To evaluate how well this worked, we used the invaluable tool, intronerator (http://www.cse.ucsc.edu/~kent/intronerator/), to examine the genomic arrangements of genes with high or low SL2/polyA+ ratios. Intronerator graphically presents gene predictions with an alignment of cDNA clones. We scored genes as "operon+" if their potential trans-splice site was within 500 bp downstream of the 3’ end of another gene. We sometimes knew the locations of 3’ ends based on cDNAs. Also, the sites of trans-splicing and even SL2 specificity was available for some genes based on cDNAs. In other instances we only had gene predictions to go on. The "operon+" designation indicated that the gene could be in an operon.

Ratios were positively and directly correlated with whether genes were likely to be in operons. Of the genes with the highest SL2/polyA+ ratios, those with ratios >7.0, 103/113 (91%) were scored as operon+. Of those with ratios of >4.0, 271/364 (74%) were scored as operon+. In contrast, only ~12% of 56 genes with ratios about 2.0 and ~13% of 69 genes with ratios about 1.0 were scored as operon+. We performed a similar experiment with an SL1 probe, and only 8% of the 63 genes with the highest SL1/polyA+ ratios were scored as operon+. These data strongly support, for the first time on a global level, the observation that SL2 trans-splicing does indeed imply that a gene is a downstream gene in an operon.

This conclusion is supported by a separate analysis. Dan Lawson (personal communication) did a search for cDNAs that had at least partial SL2 sequence at the 5’ end, and we supplemented this list with genes that were known to be SL2 trans-spliced, which resulted in a list of 116 confirmed SL2-trans-spliced genes. We used a list of possible operons, based on 3’ ends < 1 kb upstream of 5’ ends (created by Alessandro Guffanti, personal communication), in addition to intronerator, to determine that 91% of these confirmed SL2-accepting genes were downstream in operons. The 10 SL2 trans-spliced genes that did not appear to be downstream in an operon are intriguing. Either there is another way to specify SL2 or there is a mistake in the gene annotation such as a gene missed by the prediction program.

We tested some of the genes with high SL2/polyA+ ratios, but that had not been scored as operon+ for SL2 trans-splicing using RT-PCR. None were SL2 trans-spliced, whereas two that were scored as operon+ tested positive for SL2 trans-splicing.

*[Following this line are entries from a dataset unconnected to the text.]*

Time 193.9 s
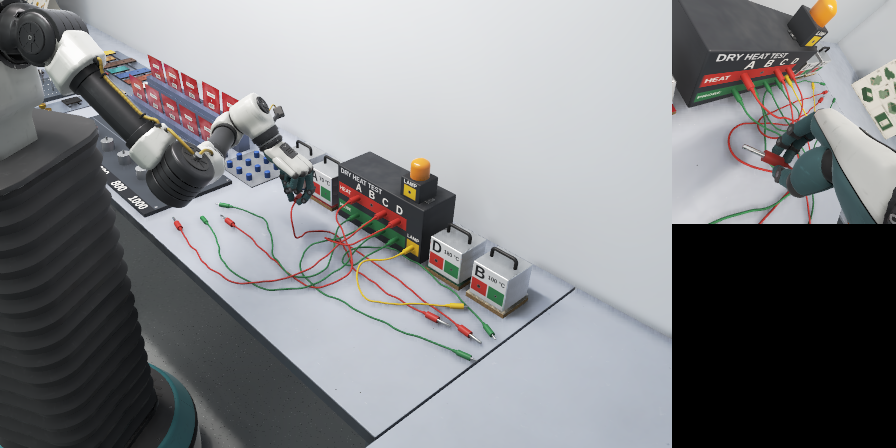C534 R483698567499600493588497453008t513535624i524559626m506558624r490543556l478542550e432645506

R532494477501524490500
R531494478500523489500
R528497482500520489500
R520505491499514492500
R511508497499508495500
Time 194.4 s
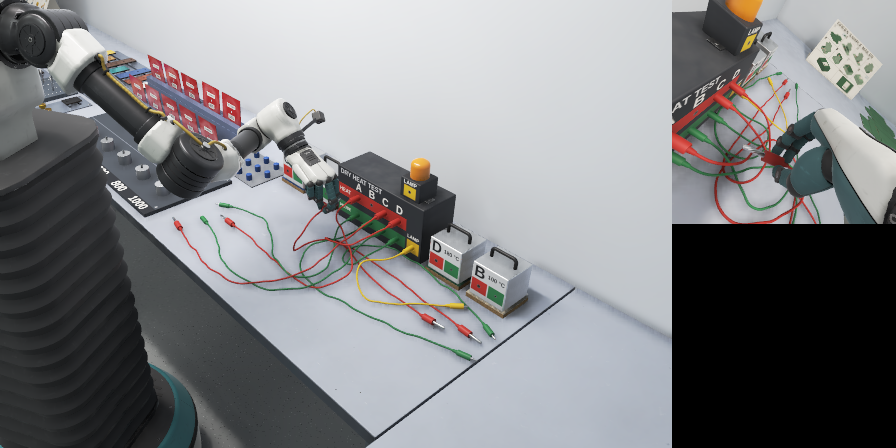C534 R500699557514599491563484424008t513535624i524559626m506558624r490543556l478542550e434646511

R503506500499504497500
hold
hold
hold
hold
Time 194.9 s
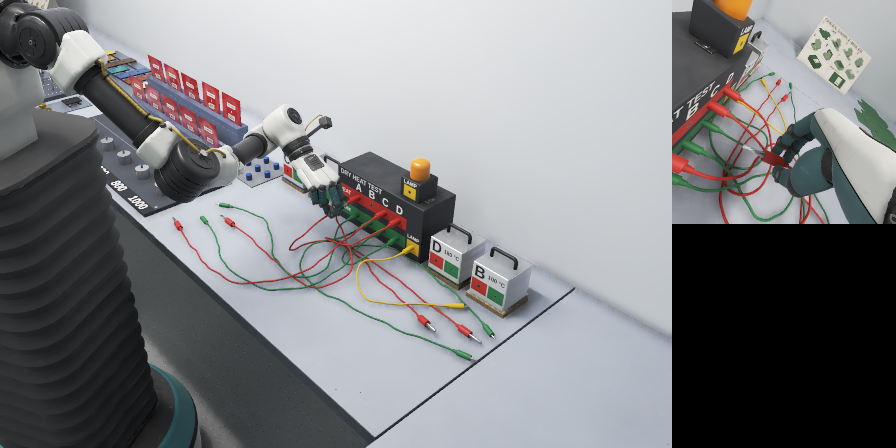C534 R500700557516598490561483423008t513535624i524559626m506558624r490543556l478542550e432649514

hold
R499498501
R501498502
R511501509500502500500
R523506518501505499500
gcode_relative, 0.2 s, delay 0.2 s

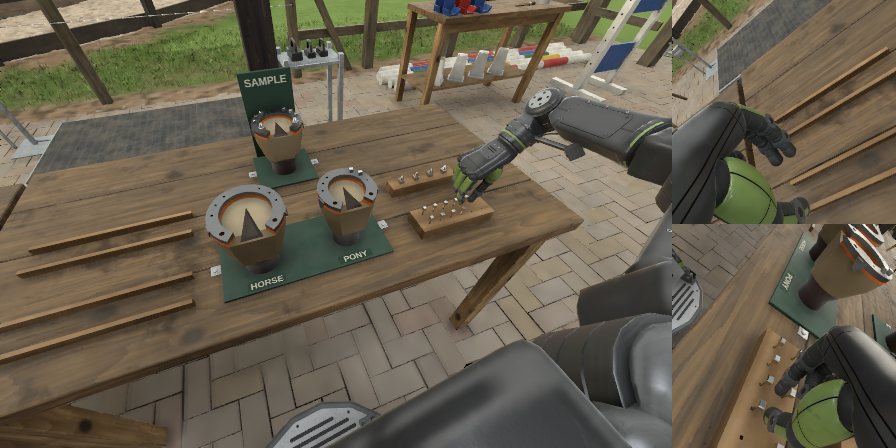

We don’t know why some genes that are apparently not trans-spliced to SL2 had high SL2/polyA+ ratios. Perhaps they were incorrectly identified on the chip or had an internal sequence on which the SL2 oligo could prime.

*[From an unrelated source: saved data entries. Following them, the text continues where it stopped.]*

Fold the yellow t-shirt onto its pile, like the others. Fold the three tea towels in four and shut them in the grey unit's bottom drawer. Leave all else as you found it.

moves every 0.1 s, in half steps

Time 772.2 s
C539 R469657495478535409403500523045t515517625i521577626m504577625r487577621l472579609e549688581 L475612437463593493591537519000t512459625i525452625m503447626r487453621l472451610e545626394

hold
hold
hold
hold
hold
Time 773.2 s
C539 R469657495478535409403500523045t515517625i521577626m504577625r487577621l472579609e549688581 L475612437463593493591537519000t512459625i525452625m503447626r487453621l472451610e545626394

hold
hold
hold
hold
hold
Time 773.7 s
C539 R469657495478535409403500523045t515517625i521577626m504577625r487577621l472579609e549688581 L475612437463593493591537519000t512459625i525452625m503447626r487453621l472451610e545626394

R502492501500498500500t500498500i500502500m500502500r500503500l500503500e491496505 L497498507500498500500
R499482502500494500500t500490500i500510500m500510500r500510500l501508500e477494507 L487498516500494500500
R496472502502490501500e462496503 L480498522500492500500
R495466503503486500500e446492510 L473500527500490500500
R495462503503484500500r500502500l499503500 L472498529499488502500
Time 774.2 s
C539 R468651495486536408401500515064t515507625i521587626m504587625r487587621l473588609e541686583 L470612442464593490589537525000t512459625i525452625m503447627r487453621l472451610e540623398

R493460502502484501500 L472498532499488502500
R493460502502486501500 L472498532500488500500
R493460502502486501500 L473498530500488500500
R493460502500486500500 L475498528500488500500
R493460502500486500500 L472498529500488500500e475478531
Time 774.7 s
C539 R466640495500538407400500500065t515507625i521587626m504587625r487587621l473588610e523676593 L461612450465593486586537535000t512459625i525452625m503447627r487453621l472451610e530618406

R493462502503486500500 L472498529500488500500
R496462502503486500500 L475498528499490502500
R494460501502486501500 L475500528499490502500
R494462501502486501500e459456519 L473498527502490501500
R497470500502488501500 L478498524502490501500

We used this analysis to obtain a rough estimate of the number of operons in the genome. The 271 genes with SL2/polyA+ ratios >4 represented 244 different potential operons. Since we found that 29.4% of 68 proven SL2 trans-spliced genes reported in the literature or having SL2 cDNAs had SL2/polyA+ ratios of > 4, we estimated that the 244 potential operons represent about 29.4% of the operons, so there would be about 830 operons in the genome. This could represent an over estimate if many of the genes scored as operon+ represent genes that are fortuitously close to one another, but are in fact transcribed independently. On the other hand, it could represent an under estimate if genes in operons are sometimes farther than 500 bp apart.

The following summarizes operon characteristics developed from this analysis:

Estimated number of operons in the genome: 830

Average number of genes/operon: 3

Median distance between genes in confirmed operons: 121 bp

Possible functional relationships between genes in the same operon are often observable, but no test has been applied yet to determine whether these apparent functional associations are statistically significant.